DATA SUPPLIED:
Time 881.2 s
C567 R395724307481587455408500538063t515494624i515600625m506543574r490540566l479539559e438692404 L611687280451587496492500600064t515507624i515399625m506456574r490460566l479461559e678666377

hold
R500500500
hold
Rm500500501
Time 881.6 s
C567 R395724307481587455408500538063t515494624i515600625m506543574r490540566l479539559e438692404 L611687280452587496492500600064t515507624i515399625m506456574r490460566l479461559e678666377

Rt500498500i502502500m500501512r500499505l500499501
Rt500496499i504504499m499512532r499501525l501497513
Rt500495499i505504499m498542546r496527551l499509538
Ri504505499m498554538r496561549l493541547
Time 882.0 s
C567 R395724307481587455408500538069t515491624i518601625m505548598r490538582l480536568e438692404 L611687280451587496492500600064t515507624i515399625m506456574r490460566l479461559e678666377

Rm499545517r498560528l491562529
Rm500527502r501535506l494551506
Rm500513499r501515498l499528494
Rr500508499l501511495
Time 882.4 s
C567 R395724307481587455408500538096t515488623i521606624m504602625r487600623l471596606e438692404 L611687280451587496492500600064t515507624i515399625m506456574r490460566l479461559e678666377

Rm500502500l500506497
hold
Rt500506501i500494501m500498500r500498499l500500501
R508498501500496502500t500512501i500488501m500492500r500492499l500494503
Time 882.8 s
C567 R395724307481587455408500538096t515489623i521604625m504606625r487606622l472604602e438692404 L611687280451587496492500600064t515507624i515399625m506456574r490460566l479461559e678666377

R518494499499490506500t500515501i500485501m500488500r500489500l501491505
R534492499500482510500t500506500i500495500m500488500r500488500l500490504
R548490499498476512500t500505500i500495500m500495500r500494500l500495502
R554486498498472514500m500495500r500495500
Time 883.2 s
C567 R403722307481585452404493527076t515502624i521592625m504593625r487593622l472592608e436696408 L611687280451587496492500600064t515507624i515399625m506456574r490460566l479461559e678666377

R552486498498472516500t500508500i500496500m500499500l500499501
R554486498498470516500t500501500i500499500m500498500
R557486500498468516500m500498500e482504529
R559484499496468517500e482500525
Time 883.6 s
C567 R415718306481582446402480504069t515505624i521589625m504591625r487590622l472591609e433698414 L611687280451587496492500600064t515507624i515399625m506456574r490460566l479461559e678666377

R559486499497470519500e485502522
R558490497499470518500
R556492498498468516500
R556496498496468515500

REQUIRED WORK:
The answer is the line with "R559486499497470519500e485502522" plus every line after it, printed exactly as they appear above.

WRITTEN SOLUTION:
R559486499497470519500e485502522
R558490497499470518500
R556492498498468516500
R556496498496468515500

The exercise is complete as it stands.